前言
经济、社会、文化权利是被列为当代人权发展的第二份权利清单(Second Bill of Rights),它们不仅是当代国际人权法和宪法所认可的合于人类尊严生活最低标准的权利,更是现代公民为之奋斗和争取的关涉共同体良好生活的基本权利。本书基于国际人权法的最新发展和当代立宪主义的历史逻辑,运用了规范实证主义、法解释学、系统功能主义、比较法学、案例和经验研究等多重研究方法,围绕经济、社会、文化权利的历史渊源、阐释路径、建制基础、立法保障、行政保障、司法保障和国际法保障等核心法学问题展开了系统性发掘和论述,勉力建立了我国较为成熟的经济、社会、文化权利保障理论体系。包括导论(第一章)统摄全文的论域、立意、构思在内,本书分为四大部分,总计十三章。

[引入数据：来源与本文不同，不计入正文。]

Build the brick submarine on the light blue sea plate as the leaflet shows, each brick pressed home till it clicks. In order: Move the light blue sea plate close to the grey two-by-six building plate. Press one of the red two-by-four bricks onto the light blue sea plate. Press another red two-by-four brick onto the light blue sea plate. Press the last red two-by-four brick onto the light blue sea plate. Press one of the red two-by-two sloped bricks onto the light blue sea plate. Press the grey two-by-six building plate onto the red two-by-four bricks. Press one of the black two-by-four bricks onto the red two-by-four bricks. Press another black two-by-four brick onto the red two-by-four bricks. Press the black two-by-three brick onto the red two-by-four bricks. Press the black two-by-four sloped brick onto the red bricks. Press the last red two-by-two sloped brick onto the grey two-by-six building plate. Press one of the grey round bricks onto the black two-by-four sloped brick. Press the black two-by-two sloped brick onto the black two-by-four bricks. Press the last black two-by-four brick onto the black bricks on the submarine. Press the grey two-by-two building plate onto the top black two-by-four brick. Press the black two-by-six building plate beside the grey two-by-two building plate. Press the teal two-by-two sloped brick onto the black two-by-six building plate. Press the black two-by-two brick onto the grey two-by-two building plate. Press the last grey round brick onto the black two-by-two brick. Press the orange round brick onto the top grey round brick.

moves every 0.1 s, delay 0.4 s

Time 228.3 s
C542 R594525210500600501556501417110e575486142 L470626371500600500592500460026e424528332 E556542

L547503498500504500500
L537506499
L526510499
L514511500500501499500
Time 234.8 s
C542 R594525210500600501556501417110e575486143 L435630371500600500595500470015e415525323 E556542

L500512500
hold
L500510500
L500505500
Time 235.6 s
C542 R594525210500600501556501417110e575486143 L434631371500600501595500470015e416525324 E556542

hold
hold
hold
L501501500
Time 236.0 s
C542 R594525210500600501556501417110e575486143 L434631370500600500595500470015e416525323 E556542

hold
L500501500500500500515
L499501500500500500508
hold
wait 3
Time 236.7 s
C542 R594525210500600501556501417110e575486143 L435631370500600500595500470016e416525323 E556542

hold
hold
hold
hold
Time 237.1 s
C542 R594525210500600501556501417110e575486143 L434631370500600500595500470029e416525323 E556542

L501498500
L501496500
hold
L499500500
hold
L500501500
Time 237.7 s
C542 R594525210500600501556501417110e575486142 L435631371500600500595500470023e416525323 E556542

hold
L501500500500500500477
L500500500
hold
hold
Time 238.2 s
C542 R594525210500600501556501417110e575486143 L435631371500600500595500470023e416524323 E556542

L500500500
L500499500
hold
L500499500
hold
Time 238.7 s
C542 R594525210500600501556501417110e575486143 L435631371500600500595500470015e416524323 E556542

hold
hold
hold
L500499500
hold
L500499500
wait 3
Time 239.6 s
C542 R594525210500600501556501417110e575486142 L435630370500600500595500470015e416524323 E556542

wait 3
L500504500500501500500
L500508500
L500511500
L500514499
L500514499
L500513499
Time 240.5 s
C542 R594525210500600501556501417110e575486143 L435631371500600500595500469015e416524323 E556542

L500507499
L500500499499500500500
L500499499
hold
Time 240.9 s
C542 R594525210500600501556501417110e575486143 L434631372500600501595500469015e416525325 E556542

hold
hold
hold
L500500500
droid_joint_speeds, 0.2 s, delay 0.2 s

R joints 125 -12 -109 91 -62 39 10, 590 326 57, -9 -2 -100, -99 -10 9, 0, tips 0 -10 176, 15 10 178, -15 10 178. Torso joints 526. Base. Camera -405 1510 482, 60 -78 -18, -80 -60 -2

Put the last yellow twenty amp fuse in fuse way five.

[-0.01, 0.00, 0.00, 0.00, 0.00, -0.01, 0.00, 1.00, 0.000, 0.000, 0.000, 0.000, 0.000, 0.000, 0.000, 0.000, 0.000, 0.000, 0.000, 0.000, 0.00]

第一部分是基础篇,主要论述经济、社会、文化权利的阐释框架。本部分主要由第二、第三、第四章组成。第二章以人权在近代历史上的发展脉络为背景追溯经济、社会、文化权利的历史渊源。一般认为,经济、社会、文化权利的产生来源包括:古希伯来传统法律文化中的济贫思想;西方工业化文明时代的社会主义思潮;1917年墨西哥宪法中关于社会权的规范,1918年德国魏玛宪法中的经济、社会权利条款;罗马天主教教宗利奥十三世(Pope Leo XIII,1810—1903)在《新神谕》(Rerum Novarum)一书中关于普通民众经济、社会、文化权利的论述;美国总统富兰克林·罗斯福(Franklin Roosevelt)“四大自由”中“免于匮乏的自由”。本书认为,严格实证宪法意义上第一次规定经济、社会、文化权利的根本法律是1917年墨西哥宪法,它的思想来源是天主教教宗利奥十三世的《新神谕》。第三章以欧洲大陆法系典型代表德国法为基础论述经济、社会、文化权利的根基。本章认为经济、社会、文化权利最先体现了国家对社会弱势群体的法律关照,之后逐步发展为现代宪法的基本原则即“社会国原则”,其理念在于控制资本的均衡以保持资本和劳动间的适当结构,它意在一方面实现劳动者的“自治和自理”(Arbeiterselbstverwaltung),另一方面促进劳动者的“自我发展”。第四章以系统功能主义和新制度主义为视角发展出经济、社会、文化权利的阐释框架。经济、社会、文化权利不仅蕴含了基本权利的给付功能,还包含了基本权利的防御功能和客观法秩序塑造功能。本章认为应矫正积极权利和消极权利绝对二元对立的传统权利视角,从权利的功能体系和其所依赖的制度设施来重新阐释和定义经济、社会、文化权利,尤其应以“最低核心义务”为基点建构可以实现的经济、社会、文化权利阐释框架。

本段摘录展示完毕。